Contractor John O’Dea makes a valid point in his July 18 column (“Earth First!’s vandals should be resisted”) in the Maine Sunday Telegram. Vandalism and trespassing with intent to do damage is illegal and should be dealt with by the law enforcement and legal systems. He should have stopped there.

He continues to utilize the power of the pen to tar any Maine citizen and environmental group opposing the industrialization of Maine’s mountaintops as being affiliated and sympathetic to these radicals’ tactics.

I don’t condone illegal activity, but such actions grow from citizens’ frustrations with public policies that seem to disregard concerns of the public. The Boston Tea Party, the Vietnam anti-war movement and the World War I veterans’ Bonus March are examples.

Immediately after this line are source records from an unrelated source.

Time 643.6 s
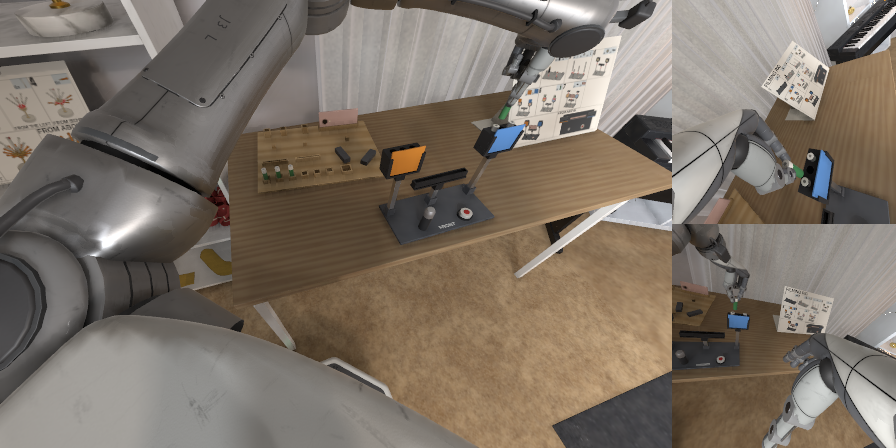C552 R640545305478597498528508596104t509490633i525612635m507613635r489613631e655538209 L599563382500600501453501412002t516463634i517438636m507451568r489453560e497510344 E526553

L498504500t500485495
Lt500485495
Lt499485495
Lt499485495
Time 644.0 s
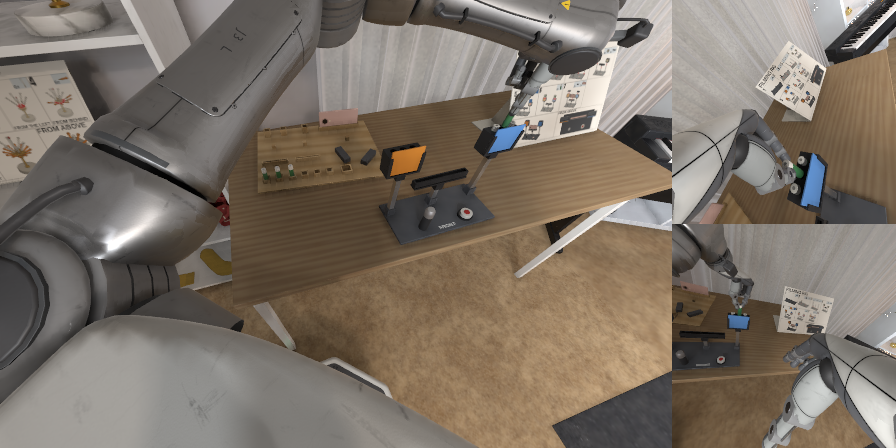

O’Dea will find most readers sympathetic to his justified concerns about illegal activities, but he then uses this sympathetic audience to infuse his column with the types of comments that spur these frustrations on the part of Maine citizens and Earth First! types.

“Earth First! and others of their ilk aren’t content to let policy matters be settled at the ballot box,” O’Dea writes. But the mountaintop industrialization was not determined by ballot and citizens had no vote. The expedited permitting process excludes or limits the previously required hearings and halves the judicial appeals.

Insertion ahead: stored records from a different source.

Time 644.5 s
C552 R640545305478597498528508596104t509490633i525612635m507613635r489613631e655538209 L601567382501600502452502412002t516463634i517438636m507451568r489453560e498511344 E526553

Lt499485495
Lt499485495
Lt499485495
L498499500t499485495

That is the same type of narcissism that helps some folks justify chopping off their neighbor’s head because they don’t read the same holy book.

The less-than-subtle inference that Earth First! and all opponents of wind industrialization of our wilderness — and perhaps all environmentalists — are of the same ilk, and linking them to Islamic head-chopping terrorists, is despicable.

O’Dea should stick to his initial valid plea to deal with lawbreakers and shouldn’t use the readers’ sympathy with that issue to promote his industry with misleading numbers while attempting to align all opposition with Islamic decapitators.